What is the smallest n-gon such that there can be an interior point further from all boundary points than the points are from each of their neighbors?

Question

This is a "sequel" question to What is the maximum n-gon such that there can't be an interior point further from all boundary points than the boundary points are from each other?

In the previous question I asked:

Given a polygon with n vertices, how small can n be before it is impossible to have an interior point p such that the distance from any vertex b to p is greater than the distance from b to its nearest adjacent vertex, b'?

For example, for any triangle, it seems that an interior point will be closer to at least one vertex than that vertex is to its nearest neighbor.

From my own inspection, it seems like the answer might be 6 - a regular hexagon is the first shape for which a point at the center is the same distance from each vertex as the vertices are from their nearest neighbors.

However, I can't figure out how to formulate a rule, or apply the intuition from the regular hexagon to irregular shapes.

For my use case, it would be useful to know "below n vertices, there is no way to have such an interior point."

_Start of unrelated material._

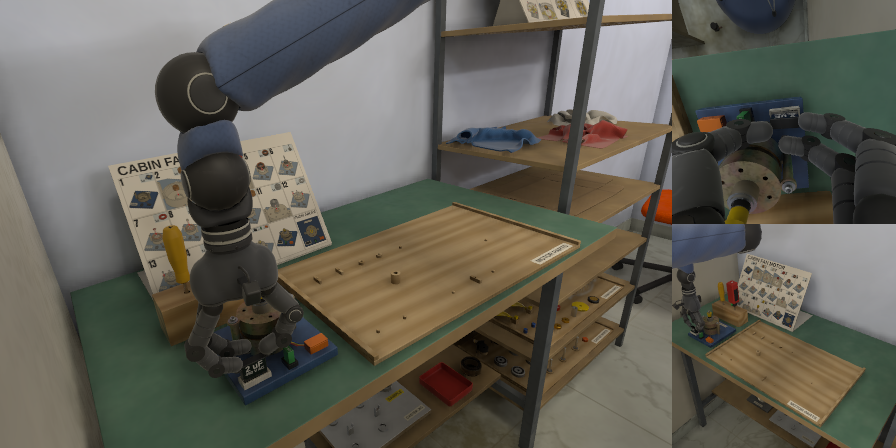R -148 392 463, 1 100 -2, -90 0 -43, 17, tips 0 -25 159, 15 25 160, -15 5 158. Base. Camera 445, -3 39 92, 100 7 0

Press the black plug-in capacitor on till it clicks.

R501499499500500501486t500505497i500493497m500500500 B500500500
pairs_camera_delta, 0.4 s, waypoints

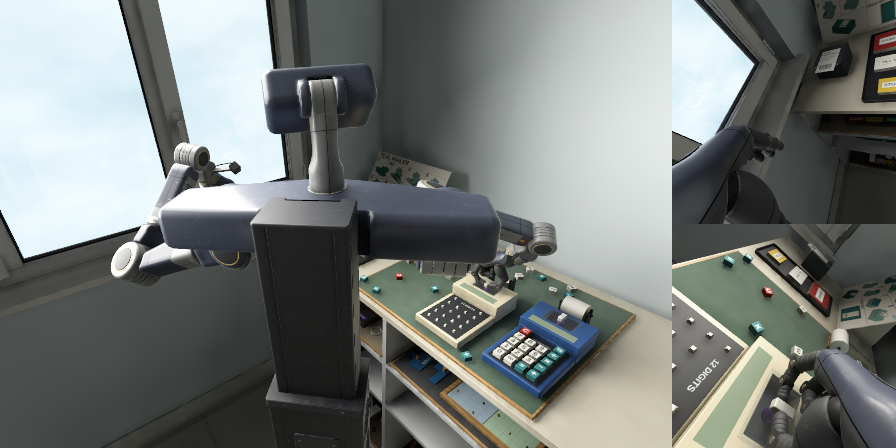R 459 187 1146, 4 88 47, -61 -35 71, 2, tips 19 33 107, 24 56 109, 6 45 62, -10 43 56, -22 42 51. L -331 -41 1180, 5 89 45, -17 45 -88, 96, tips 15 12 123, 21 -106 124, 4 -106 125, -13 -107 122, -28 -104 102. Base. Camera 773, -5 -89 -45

My updated question is: how small can $n$ be before it is impossible to have a point $p$ such that the distance from any vertex $b$ to $p$ is greater than the distance from $b$ to either of its adjacent vertices, $b'$?

Answer 1

Let $A$ and $B$ be a pair of consecutive vertices and $P$ be the point in question. If $PA$ and $PB$ are both longer than $AB$, then angle $P$ in triangle $ABP$ has to measure less than $60°$. To make up a full revolution there have to be seven or more different angles of this type at $P$, each opposite a different side of the polygon.

So there are no candidates with fewer than seven sides. But the center of a regular heptagon is farther from the vertices than the length of any side making seven sides a sharp lower bound.